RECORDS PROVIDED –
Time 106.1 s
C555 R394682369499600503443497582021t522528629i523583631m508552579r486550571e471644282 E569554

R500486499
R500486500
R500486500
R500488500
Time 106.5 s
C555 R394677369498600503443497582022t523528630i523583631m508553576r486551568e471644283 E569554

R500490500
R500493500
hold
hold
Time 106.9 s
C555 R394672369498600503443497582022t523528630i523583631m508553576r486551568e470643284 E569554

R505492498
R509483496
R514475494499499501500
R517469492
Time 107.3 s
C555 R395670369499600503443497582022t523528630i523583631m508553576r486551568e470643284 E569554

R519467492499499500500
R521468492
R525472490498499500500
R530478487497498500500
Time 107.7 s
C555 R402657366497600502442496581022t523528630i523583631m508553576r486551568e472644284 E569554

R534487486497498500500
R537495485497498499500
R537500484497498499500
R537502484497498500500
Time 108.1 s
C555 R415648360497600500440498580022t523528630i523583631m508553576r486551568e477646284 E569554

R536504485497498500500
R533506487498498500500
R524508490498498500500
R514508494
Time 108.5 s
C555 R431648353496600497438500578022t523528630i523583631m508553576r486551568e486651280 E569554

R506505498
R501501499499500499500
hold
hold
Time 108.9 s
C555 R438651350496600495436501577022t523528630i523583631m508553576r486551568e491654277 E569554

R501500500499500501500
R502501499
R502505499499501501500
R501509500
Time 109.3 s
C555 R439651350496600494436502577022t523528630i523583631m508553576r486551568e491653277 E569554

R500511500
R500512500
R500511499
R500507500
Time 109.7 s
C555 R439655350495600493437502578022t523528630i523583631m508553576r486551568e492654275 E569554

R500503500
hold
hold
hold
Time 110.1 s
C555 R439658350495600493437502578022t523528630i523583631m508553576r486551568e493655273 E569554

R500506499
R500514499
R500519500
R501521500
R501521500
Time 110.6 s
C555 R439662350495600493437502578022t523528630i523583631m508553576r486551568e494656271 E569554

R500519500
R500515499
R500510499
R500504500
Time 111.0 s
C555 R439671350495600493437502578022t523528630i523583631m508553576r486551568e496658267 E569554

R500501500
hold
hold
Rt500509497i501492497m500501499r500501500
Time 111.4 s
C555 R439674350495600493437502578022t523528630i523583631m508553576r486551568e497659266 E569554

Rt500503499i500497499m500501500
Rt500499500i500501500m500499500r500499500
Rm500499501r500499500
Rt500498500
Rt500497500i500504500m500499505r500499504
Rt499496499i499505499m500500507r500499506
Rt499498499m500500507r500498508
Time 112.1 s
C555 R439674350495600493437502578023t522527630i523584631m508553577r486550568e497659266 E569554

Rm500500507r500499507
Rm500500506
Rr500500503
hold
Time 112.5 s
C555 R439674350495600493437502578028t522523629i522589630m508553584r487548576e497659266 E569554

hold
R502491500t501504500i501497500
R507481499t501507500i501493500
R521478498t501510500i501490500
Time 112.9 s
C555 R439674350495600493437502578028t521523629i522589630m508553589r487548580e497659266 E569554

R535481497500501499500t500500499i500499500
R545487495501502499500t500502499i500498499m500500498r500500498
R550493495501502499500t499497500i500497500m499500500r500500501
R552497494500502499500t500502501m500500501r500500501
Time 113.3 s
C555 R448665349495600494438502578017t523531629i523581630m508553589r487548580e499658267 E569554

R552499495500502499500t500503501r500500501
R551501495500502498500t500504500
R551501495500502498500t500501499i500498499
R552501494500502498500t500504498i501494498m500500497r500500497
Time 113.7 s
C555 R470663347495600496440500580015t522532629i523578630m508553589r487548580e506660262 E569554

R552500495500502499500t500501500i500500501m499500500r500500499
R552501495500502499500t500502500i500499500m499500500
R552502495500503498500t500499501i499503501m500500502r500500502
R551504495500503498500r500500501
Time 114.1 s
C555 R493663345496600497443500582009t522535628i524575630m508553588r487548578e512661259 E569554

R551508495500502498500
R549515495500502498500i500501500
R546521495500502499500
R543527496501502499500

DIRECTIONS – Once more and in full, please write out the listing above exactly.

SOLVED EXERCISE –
Time 106.1 s
C555 R394682369499600503443497582021t522528629i523583631m508552579r486550571e471644282 E569554

R500486499
R500486500
R500486500
R500488500
Time 106.5 s
C555 R394677369498600503443497582022t523528630i523583631m508553576r486551568e471644283 E569554

R500490500
R500493500
hold
hold
Time 106.9 s
C555 R394672369498600503443497582022t523528630i523583631m508553576r486551568e470643284 E569554

R505492498
R509483496
R514475494499499501500
R517469492
Time 107.3 s
C555 R395670369499600503443497582022t523528630i523583631m508553576r486551568e470643284 E569554

R519467492499499500500
R521468492
R525472490498499500500
R530478487497498500500
Time 107.7 s
C555 R402657366497600502442496581022t523528630i523583631m508553576r486551568e472644284 E569554

R534487486497498500500
R537495485497498499500
R537500484497498499500
R537502484497498500500
Time 108.1 s
C555 R415648360497600500440498580022t523528630i523583631m508553576r486551568e477646284 E569554

R536504485497498500500
R533506487498498500500
R524508490498498500500
R514508494
Time 108.5 s
C555 R431648353496600497438500578022t523528630i523583631m508553576r486551568e486651280 E569554

R506505498
R501501499499500499500
hold
hold
Time 108.9 s
C555 R438651350496600495436501577022t523528630i523583631m508553576r486551568e491654277 E569554

R501500500499500501500
R502501499
R502505499499501501500
R501509500
Time 109.3 s
C555 R439651350496600494436502577022t523528630i523583631m508553576r486551568e491653277 E569554

R500511500
R500512500
R500511499
R500507500
Time 109.7 s
C555 R439655350495600493437502578022t523528630i523583631m508553576r486551568e492654275 E569554

R500503500
hold
hold
hold
Time 110.1 s
C555 R439658350495600493437502578022t523528630i523583631m508553576r486551568e493655273 E569554

R500506499
R500514499
R500519500
R501521500
R501521500
Time 110.6 s
C555 R439662350495600493437502578022t523528630i523583631m508553576r486551568e494656271 E569554

R500519500
R500515499
R500510499
R500504500
Time 111.0 s
C555 R439671350495600493437502578022t523528630i523583631m508553576r486551568e496658267 E569554

R500501500
hold
hold
Rt500509497i501492497m500501499r500501500
Time 111.4 s
C555 R439674350495600493437502578022t523528630i523583631m508553576r486551568e497659266 E569554

Rt500503499i500497499m500501500
Rt500499500i500501500m500499500r500499500
Rm500499501r500499500
Rt500498500
Rt500497500i500504500m500499505r500499504
Rt499496499i499505499m500500507r500499506
Rt499498499m500500507r500498508
Time 112.1 s
C555 R439674350495600493437502578023t522527630i523584631m508553577r486550568e497659266 E569554

Rm500500507r500499507
Rm500500506
Rr500500503
hold
Time 112.5 s
C555 R439674350495600493437502578028t522523629i522589630m508553584r487548576e497659266 E569554

hold
R502491500t501504500i501497500
R507481499t501507500i501493500
R521478498t501510500i501490500
Time 112.9 s
C555 R439674350495600493437502578028t521523629i522589630m508553589r487548580e497659266 E569554

R535481497500501499500t500500499i500499500
R545487495501502499500t500502499i500498499m500500498r500500498
R550493495501502499500t499497500i500497500m499500500r500500501
R552497494500502499500t500502501m500500501r500500501
Time 113.3 s
C555 R448665349495600494438502578017t523531629i523581630m508553589r487548580e499658267 E569554

R552499495500502499500t500503501r500500501
R551501495500502498500t500504500
R551501495500502498500t500501499i500498499
R552501494500502498500t500504498i501494498m500500497r500500497
Time 113.7 s
C555 R470663347495600496440500580015t522532629i523578630m508553589r487548580e506660262 E569554

R552500495500502499500t500501500i500500501m499500500r500500499
R552501495500502499500t500502500i500499500m499500500
R552502495500503498500t500499501i499503501m500500502r500500502
R551504495500503498500r500500501
Time 114.1 s
C555 R493663345496600497443500582009t522535628i524575630m508553588r487548578e512661259 E569554

R551508495500502498500
R549515495500502498500i500501500
R546521495500502499500
R543527496501502499500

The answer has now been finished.